Here, when the user says: I want to leave a message, Alan AI sequentially activates the getName, getEmail and getMessage contexts to capture the required values and save them to variables. To this, we use the NAME and regEx slots.

Step 4. Write captured data to a Google spreadsheet

We can capture the data we need; next, we need to write it to the spreadsheet.

  1. To the dialog script, add the code to get a token for Google APIs with the client ID, client secret and refresh token we obtained in step 1.

    Dialog script
    // Getting a Google API token
    const getToken = async () => {
        const data = {
            "client_id": "YOUR-CLIENT-ID",
            "client_secret": "YOUR-CLIENT-SECRET",
            "refresh_token": "YOUR-REFRESH-TOKEN",
            "grant_type": "refresh_token"
        }
        try {
            const response = await api.axios({
                url: "https://www.googleapis.com/oauth2/v4/token",
                method: "POST",
                data: data});
            return response.data.access_token;
        } catch(error) {
            console.error(JSON.stringify(error));
        }
    }
    
  2. Next, we need to write data to the spreadsheet. For this, we will add the updateSheetValues() function that uses the append method of the Google Sheets API. To send a POST request, we will use the built-in axios library.

    Dialog script
    // Writing data to a spreadsheet
    const SHEET_ID = 'YOUR-SPREADSHEET-ID';
    
    const updateSheetValues = async (name, email, comment) => {
        const token = await getToken();
        const data = {
            majorDimension: "ROWS",
            range: "YOUR-SHEET-NAME!A1:A3",
            values: [
                [name, email, comment]
            ]
        }
        try {
            const response = await api.axios({
            url: `https://sheets.googleapis.com/v4/spreadsheets/${SHEET_ID}/values/YOUR-SHEET-NAME!A1:A3:append`,
            method: "POST",
            headers: {
                "Content-Type": "application/json",
                 Authorization: `Bearer ${token}`,
            },
            params: {
                valueInputOption: "USER_ENTERED"
            },
            data: data});
            console.log(response.data);
        } catch(error) {
            console.error(JSON.stringify(error));
        }
    }
    

    Here, we first call the getToken() function to generate a new token using the refresh token we have. After that, we use the append method to write data passed to the function to the spreadsheet.

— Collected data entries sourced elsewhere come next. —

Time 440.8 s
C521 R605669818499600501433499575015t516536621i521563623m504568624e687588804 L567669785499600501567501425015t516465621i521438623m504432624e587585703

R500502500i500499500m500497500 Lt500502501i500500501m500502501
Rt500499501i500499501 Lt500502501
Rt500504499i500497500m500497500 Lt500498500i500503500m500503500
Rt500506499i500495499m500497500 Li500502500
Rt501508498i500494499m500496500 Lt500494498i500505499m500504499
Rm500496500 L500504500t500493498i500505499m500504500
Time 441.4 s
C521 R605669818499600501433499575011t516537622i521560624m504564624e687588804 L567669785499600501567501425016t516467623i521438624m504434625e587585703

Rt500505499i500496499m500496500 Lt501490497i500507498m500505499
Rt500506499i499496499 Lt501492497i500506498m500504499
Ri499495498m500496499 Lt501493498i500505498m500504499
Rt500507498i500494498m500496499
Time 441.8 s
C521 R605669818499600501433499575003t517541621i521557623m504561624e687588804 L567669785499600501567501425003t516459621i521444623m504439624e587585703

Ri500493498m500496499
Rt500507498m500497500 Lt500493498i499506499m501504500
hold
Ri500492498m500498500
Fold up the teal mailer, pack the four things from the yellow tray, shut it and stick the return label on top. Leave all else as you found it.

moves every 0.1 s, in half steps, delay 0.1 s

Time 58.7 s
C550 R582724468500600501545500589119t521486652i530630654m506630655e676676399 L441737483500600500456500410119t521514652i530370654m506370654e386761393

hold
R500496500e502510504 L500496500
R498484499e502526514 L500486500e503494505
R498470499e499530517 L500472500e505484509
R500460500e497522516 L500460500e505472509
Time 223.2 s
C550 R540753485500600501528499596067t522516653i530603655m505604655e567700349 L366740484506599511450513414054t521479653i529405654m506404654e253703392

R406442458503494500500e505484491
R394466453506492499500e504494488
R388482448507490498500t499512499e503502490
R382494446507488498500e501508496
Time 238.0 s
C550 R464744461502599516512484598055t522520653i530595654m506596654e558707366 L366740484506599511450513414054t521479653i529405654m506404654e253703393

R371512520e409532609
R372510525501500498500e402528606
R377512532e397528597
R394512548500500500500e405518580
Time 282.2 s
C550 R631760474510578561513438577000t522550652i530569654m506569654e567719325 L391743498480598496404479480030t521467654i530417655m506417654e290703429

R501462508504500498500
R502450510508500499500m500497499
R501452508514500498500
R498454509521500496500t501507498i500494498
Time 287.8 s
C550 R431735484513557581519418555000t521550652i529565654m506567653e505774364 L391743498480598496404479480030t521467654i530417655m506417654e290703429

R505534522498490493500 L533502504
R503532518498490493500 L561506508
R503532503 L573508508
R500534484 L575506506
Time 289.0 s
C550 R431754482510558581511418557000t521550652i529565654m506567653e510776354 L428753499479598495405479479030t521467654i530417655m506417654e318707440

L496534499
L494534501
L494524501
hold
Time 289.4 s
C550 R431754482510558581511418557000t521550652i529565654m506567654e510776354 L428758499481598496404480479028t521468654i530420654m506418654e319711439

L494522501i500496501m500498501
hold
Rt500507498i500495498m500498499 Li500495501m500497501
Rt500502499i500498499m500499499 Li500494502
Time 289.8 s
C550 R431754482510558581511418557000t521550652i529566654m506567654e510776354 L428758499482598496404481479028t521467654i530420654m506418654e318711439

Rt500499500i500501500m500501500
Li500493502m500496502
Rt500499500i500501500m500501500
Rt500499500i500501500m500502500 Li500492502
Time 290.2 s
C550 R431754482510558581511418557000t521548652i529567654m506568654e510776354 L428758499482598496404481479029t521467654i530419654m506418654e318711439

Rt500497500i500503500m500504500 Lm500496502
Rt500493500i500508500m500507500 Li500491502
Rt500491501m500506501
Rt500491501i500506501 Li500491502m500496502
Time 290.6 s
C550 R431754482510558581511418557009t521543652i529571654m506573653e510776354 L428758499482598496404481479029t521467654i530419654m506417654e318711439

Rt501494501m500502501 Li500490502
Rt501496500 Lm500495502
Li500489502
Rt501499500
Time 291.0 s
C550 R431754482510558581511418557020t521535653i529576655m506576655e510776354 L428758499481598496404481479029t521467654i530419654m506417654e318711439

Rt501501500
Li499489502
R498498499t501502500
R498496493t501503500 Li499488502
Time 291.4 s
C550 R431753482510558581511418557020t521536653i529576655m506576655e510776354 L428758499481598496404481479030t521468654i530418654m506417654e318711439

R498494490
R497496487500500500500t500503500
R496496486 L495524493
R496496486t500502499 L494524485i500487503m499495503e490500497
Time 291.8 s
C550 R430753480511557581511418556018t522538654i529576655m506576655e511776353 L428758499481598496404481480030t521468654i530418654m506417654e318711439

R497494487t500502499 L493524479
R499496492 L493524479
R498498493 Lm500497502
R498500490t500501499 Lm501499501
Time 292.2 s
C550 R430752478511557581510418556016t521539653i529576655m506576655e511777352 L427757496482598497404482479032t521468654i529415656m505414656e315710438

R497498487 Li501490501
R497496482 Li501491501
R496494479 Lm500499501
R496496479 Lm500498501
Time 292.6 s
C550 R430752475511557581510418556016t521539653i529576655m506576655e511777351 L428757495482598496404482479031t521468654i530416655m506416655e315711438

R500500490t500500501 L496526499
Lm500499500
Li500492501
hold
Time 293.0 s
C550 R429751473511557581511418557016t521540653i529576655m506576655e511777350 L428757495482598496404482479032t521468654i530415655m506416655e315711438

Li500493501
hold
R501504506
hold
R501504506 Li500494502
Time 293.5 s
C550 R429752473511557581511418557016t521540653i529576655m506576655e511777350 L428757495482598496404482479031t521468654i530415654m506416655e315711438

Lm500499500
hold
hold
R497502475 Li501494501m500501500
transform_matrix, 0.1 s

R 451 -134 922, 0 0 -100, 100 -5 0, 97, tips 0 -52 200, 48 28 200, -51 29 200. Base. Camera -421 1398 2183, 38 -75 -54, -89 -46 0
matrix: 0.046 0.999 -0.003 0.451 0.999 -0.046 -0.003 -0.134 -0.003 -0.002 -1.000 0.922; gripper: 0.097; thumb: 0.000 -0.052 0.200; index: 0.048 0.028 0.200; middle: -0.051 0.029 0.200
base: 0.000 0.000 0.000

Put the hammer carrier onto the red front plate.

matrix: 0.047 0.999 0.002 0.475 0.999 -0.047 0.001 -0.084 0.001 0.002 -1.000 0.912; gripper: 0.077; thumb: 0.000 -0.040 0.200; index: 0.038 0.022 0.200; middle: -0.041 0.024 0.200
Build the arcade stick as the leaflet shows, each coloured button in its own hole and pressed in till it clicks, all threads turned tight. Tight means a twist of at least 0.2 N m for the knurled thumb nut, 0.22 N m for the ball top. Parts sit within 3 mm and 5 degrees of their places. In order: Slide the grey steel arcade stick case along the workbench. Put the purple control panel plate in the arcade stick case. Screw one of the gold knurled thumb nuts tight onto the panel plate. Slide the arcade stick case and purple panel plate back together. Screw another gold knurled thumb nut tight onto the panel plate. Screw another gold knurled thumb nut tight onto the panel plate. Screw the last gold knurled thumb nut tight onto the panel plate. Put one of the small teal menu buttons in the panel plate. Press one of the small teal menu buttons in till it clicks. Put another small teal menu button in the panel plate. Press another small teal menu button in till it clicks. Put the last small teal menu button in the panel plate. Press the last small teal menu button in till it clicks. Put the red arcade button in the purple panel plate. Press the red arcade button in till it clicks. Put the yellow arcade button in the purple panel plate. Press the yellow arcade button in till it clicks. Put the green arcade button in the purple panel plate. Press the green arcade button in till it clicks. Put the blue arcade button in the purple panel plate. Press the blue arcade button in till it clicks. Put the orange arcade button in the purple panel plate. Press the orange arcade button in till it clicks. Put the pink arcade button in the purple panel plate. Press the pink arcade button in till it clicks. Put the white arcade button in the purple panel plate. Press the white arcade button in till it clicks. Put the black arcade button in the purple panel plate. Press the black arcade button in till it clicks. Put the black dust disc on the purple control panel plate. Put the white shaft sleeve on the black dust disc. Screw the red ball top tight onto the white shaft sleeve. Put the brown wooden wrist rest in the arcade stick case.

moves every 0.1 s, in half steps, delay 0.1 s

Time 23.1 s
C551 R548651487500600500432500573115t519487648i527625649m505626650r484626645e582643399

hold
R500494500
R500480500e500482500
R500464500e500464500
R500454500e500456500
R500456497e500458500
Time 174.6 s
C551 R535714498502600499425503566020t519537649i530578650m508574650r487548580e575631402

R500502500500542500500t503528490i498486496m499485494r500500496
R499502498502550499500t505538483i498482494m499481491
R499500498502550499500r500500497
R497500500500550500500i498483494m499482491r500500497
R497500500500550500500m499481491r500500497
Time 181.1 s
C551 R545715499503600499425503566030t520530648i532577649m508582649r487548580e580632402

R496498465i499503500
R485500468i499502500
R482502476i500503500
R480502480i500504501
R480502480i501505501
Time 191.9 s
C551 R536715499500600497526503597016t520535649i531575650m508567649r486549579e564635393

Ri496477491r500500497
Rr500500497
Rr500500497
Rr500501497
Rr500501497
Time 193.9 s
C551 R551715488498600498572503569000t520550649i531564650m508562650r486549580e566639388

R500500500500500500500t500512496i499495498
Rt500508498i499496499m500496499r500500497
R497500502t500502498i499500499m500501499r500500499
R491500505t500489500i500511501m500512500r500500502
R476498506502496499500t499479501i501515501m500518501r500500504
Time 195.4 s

  3. Finally, we will update the I want to leave a message intent to call the updateSheetValues() function after all the required data is collected:

    Dialog script
    intent('I want to leave a message', async p => {
        p.play('Please type in your name');
        let userName = await p.then(getName);
        p.play('Please type in your email address');
        let userEmail = await p.then(getEmail);
        p.play('Please type your message');
        let userMessage = await p.then(getMessage);
    
        // Calling updateSheetValues() to write data to the spreadsheet
        updateSheetValues(userName, userEmail, userMessage);
    
        p.play(`Thanks, ${userName}! I got your message and will get back to you at ${userEmail} as soon as I can`);
     });
    

You can test how it works: in the Alan AI Web Chat type: I want to leave a message, then provide a name, email address and message. Open the spreadsheet and make sure your data is saved to it.